ABA Launches Networking Site
The American Bar Association has jumped on the social-networking bandwagon with a networking site of its own, Legally Minded. The ABA hopes to separate its site from the professional-networking pack by combining the best features of the top social networking sites with substantive legal information from the ABA's library.
"We set out to do something different," Fred Faulkner, the ABA’s manager of interactive services in Chicago, told the ABA Journal. "We looked at a lot of the professional and social networks, and the gap we found was that there truly wasn't a good site that was a cross between professional and personal networking. We’re filling that gap by offering the best features of sites like LinkedIn and Facebook and adding a bunch of content from the ABA and other high-quality content sources."
One difference between Legally Minded and other lawyer-networking sites such as Legal OnRamp and Martindale-Hubbell Connected is that it is not just for lawyers, but for any legal professional including paralegals, law librarians and law students. A notable feature, in keeping with the recent trend at the ABA, is that you need not be an ABA member to join and registration is free.

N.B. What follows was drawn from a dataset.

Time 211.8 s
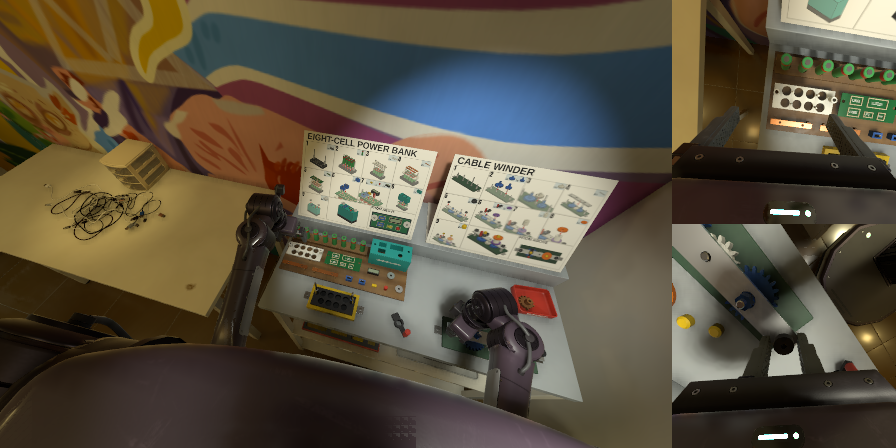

Here is more about the site from the ABA Journal piece:
"LegallyMinded also has an interactive people map that puts you in the center," Faulkner says. "All the people whose interests closely align with yours will appear near you so that you can identify them and begin building relationships."
If you’re a student looking for a mentor, you can hover your cursor over the icons of people near yours and read their profiles to determine whether they’ve expressed an interest in mentoring. If so, you can send an in-network message to begin a discussion.
Users can also launch a blog, establish groups, contribute to group discussion boards and share files. The site offers a job board, career center and content resources. And wikis—where participants can add, remove and sometimes edit content—are also included.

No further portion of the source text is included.